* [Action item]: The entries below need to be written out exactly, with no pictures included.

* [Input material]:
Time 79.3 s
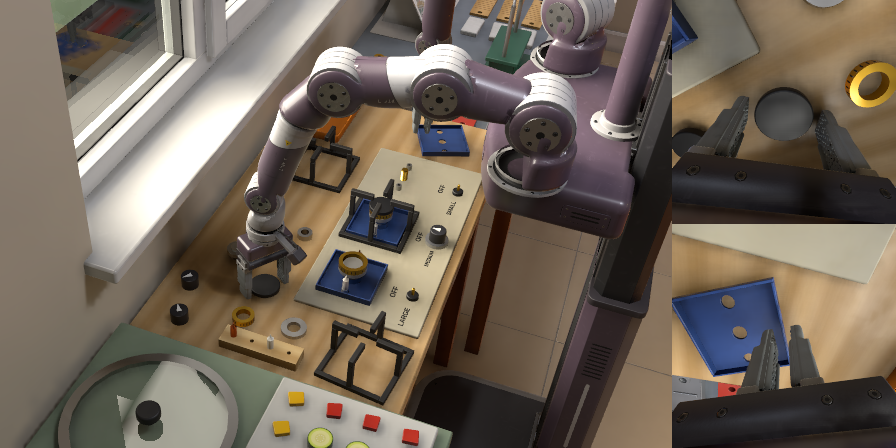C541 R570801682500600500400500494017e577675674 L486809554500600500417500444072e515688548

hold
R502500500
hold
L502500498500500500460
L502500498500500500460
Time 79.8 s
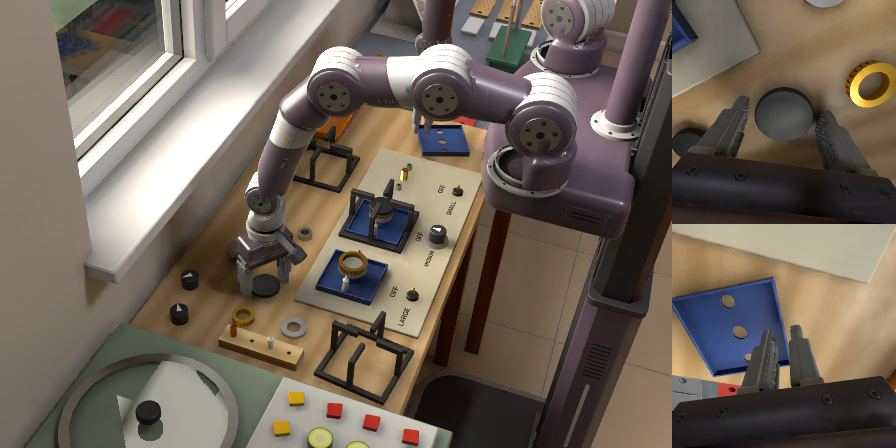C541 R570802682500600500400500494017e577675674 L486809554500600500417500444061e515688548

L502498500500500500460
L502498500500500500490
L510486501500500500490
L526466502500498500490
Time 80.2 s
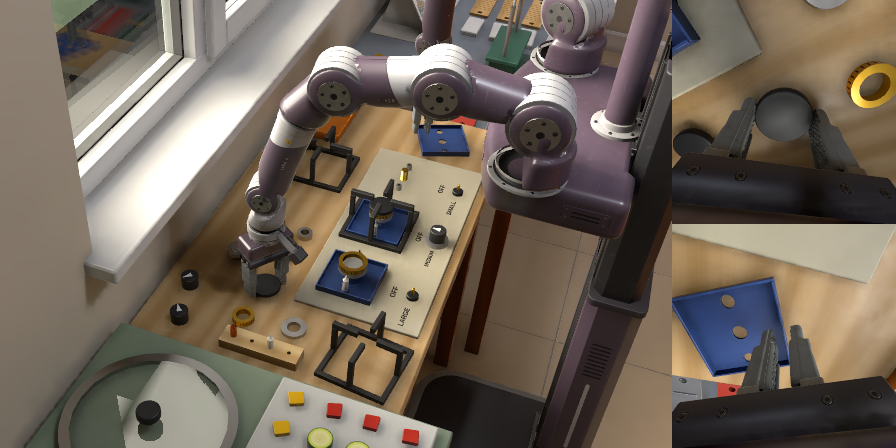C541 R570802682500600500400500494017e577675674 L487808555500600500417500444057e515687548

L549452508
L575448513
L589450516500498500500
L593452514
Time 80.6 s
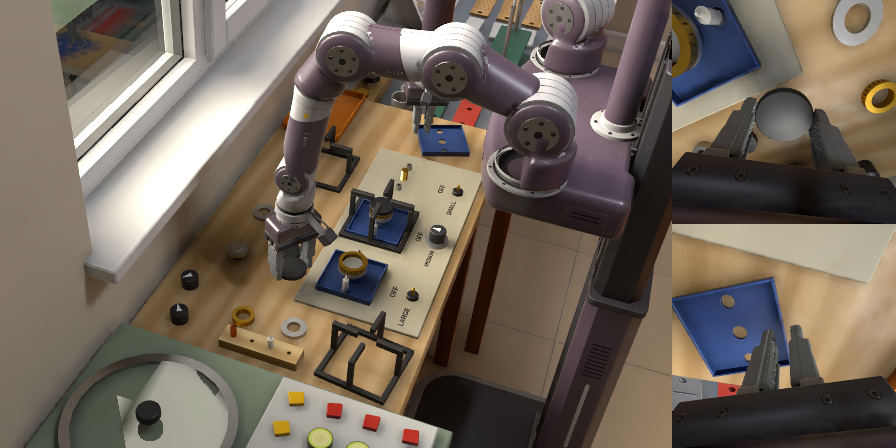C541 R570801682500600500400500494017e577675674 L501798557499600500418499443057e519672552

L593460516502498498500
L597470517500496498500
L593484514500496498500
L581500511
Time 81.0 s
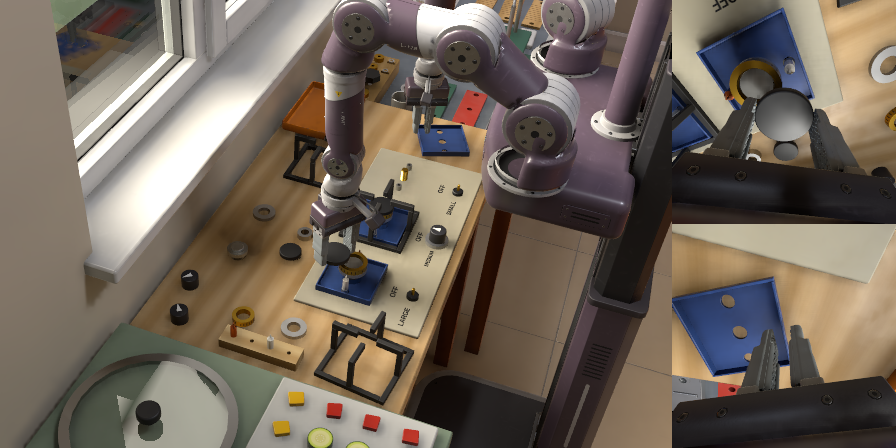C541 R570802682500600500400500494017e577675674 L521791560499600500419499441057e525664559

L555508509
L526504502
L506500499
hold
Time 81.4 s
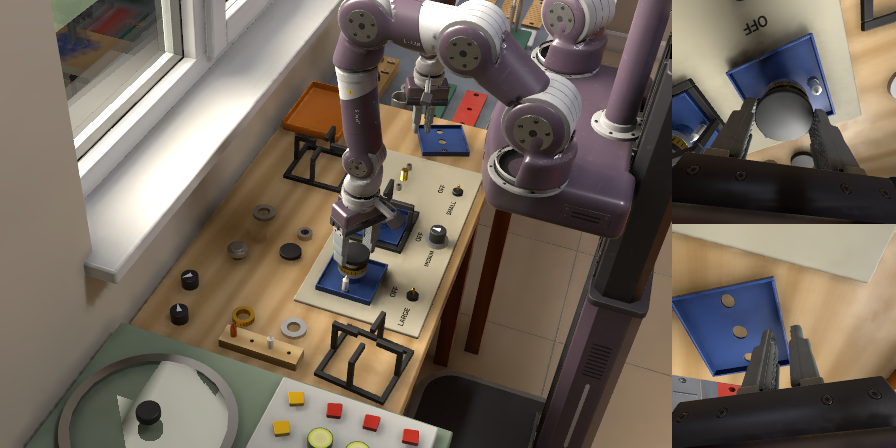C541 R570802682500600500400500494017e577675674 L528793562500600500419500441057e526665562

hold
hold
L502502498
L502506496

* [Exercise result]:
Time 79.3 s
C541 R570801682500600500400500494017e577675674 L486809554500600500417500444072e515688548

hold
R502500500
hold
L502500498500500500460
L502500498500500500460
Time 79.8 s
C541 R570802682500600500400500494017e577675674 L486809554500600500417500444061e515688548

L502498500500500500460
L502498500500500500490
L510486501500500500490
L526466502500498500490
Time 80.2 s
C541 R570802682500600500400500494017e577675674 L487808555500600500417500444057e515687548

L549452508
L575448513
L589450516500498500500
L593452514
Time 80.6 s
C541 R570801682500600500400500494017e577675674 L501798557499600500418499443057e519672552

L593460516502498498500
L597470517500496498500
L593484514500496498500
L581500511
Time 81.0 s
C541 R570802682500600500400500494017e577675674 L521791560499600500419499441057e525664559

L555508509
L526504502
L506500499
hold
Time 81.4 s
C541 R570802682500600500400500494017e577675674 L528793562500600500419500441057e526665562

hold
hold
L502502498
L502506496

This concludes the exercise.